Когда Таксынбай ушел, Николаев окинул взглядом бескрайнюю степь. И ему вспомнилось, как перед уходом каравана из Бухары они с эмиром обсуждали судьбу Даврона. Это происходило в его кабинете. Алимхан сидел за большим столом, где красовались изящные вещички из цветного стекла и золото.
– Поверь, друг мой, – тяжело вздохнул эмир, – я делаю это с огромным сожалением, давая тебе такое поручение. Хотя Даврон мой верный слуга, и все же он человек и наделен мирскими слабостями. И самое главное, казна Бухары стоит намного больше, чем жизнь слуги.
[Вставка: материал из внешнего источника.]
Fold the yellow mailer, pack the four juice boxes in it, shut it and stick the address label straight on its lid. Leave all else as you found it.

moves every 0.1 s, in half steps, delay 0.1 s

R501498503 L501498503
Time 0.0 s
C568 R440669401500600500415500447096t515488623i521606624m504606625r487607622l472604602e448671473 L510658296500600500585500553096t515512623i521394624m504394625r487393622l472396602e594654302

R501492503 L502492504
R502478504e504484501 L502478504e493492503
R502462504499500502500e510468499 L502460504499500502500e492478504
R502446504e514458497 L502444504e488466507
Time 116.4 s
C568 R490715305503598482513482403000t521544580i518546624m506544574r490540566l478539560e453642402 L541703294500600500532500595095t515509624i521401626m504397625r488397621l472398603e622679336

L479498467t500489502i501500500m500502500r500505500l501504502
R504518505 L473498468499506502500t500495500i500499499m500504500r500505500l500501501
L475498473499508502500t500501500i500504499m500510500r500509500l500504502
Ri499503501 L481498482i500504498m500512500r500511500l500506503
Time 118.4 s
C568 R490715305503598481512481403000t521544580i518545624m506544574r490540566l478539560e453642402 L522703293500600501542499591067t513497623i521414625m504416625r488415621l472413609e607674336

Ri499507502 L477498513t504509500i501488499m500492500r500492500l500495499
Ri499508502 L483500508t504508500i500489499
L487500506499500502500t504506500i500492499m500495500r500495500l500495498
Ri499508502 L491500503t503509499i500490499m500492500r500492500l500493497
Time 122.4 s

– Я не эмир, и мне трудно судить об этом.
Говоря такие слова, Николаев невольно задумался о себе: «Ведь я тоже буду знать место казны, как и Даврон, не ждет ли и меня такая же участь? Чем я лучше этого дервиша? Да, мы хорошие друзья, и он доверяет мне, но этого недостаточно. Иногда интересы страны оказываются превыше всего, и эмир сам в этом признался. Что же делать? Может, отказаться? Но я уже дал согласие, и идти на попятную как-то стыдно, будто я трус. А может, эмир не собирается убирать меня, ведь скоро я буду нужен ему? Кто будет защищать стены Бухары от большевиков. Нет, сейчас он меня не тронет. Но это может случиться позже. Вот тогда я сбегу с Натальей. Но прежде я получу награду от эмира – не меньше десяти килограммов золота».